L'investissement dans l'intelligence artificielle est devenu un moteur essentiel de la croissance économique mondiale, les États-Unis profitant de manière disproportionnée des montants massifs alloués par les grandes sociétés technologiques, selon Julien Lafargue, chef de la stratégie des marchés chez Barclays Private Bank.
M. Lafargue estime que entre 50 % et 75 % de la croissance économique récente aux États-Unis peut être attribué, directement ou indirectement, aux investissements liés à l'IA. Le cycle demeure à ses débuts, note-t-il, même si les taux de croissance des dépenses devraient diminuer à long terme. Ce dynamisme n'a pas l'intention de s'essouffler de sitôt, animé par les pressions concurrentielles sur les entreprises, la demande des investisseurs et le soutien stratégique du gouvernement dans le contexte de la rivalité technologique entre les États-Unis et la Chine.
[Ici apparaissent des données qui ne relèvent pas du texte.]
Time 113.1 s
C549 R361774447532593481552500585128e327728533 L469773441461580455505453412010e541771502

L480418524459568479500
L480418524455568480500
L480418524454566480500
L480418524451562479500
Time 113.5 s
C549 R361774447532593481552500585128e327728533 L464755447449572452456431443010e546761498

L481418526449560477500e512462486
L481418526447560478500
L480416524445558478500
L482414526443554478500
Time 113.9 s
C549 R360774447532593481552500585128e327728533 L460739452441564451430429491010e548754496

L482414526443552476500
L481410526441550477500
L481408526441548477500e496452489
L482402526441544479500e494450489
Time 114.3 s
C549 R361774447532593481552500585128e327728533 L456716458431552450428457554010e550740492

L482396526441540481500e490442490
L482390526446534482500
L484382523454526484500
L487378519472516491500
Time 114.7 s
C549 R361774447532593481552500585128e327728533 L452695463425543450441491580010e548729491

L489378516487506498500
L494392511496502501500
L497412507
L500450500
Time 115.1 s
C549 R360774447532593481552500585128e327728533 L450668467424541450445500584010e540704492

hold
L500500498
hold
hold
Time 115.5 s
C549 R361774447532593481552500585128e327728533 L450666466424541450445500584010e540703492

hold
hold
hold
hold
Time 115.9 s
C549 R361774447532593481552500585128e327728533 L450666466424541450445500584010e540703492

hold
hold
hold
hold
Bien que Lafargue prévient la possibilité de corrections dans des segments surévalués tels que les fabricants de semi-conducteurs et de puces de mémoire, il considère ces corrections comme une normalisation dans le cadre d'une tendance à plus long terme plutôt que la fin du cycle d'investissement dans l'IA. Le principal argument d'investissement, soutient-il, n'est pas l'IA elle-même, mais les gains de productivité qu'elle permet. Une amélioration de l'efficacité et une augmentation des marges dans divers secteurs pourraient à terme contribuer à résoudre les défis financiers structurels, notamment la hausse de la dette publique dans de nombreuses économies avancées.
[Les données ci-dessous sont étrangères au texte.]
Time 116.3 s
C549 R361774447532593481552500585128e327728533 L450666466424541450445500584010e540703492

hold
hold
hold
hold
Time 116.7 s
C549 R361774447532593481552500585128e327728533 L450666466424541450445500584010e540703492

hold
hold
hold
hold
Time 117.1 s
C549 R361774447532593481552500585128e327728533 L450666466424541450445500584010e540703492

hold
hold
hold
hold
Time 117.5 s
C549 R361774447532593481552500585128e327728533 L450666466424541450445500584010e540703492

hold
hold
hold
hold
Les perspectives de l'Europe restent mitigées en comparaison. Malgré les récentes initiatives en matière de dépenses pour l'infrastructure et la défense en Allemagne, M. Lafargue met en garde que les avantages économiques tangibles de ces initiatives ne se concrétiseront qu'au bout de plusieurs années. L'incertitude politique, notamment les prochaines élections présidentielles en France en 2027 et les coalitions gouvernementales fragiles en Allemagne, diminue encore la confiance des investisseurs. L'économie suisse, en revanche, bénéficie d'un positionnement plus favorable, grâce à sa stabilité, même si son marché des actions ne présente pas d'expositions aux actuellement à l'origine du rallye lié à l'AI.
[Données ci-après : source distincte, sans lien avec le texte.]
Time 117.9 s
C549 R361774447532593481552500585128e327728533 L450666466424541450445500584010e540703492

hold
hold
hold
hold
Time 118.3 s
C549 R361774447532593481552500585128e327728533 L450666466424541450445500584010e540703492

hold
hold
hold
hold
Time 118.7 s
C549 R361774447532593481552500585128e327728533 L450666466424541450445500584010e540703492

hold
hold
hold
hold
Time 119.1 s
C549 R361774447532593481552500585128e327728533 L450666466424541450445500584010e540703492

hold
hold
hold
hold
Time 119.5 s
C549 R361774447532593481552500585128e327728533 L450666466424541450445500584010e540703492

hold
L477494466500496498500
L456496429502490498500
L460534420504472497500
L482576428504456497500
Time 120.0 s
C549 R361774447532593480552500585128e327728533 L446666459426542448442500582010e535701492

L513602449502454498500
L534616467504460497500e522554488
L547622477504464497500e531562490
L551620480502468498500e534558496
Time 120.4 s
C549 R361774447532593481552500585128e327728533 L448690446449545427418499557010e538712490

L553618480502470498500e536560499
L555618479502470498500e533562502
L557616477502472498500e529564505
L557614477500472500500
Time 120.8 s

À l'avenir, Lafargue s'attend à ce que l'adoption de l'IA se développe au-delà de l'infrastructure, comme les centres de données et les puces, et s'étende aux secteurs classiques. La santé en particulier présente un potentiel important pour les gains de productivité grâce à la découverte de médicaments et aux diagnostics. Au fil du temps, l'Europe et la Suisse pourraient bénéficier davantage que prévu de la diffusion de l'IA dans tous les secteurs.
La Chine, souvent sous-estimée par les investisseurs, pourrait émerger comme un leader surprise dans la prochaine phase du développement de l'IA, estime M. Lafargue. Bien que confrontée à des vents contraires structurels en matière de consommation et d'immobilier, la Chine possède de solides bases pour faire progresser la robotique et l'IA physique. Sa combinaison de modèles d'IA avancés et de capacités de fabrication industrielle pourrait la positionner à l'avant-garde des opportunités d'investissement du futur.
Les États-Unis restent le principal catalyseur de la croissance mondiale, note M. Lafargue. Les dynamiques politiques, notamment les élections aux conférences électorales qui auront lieu en novembre prochains aux États-Unis, pourraient influencer la politique fiscale, avec des implications potentiellement importantes pour les marchés des actions. Indépendamment des résultats à court terme, la progression de l'Europe reste étroitement liée aux performances économiques des États-Unis, ajoute-t-il.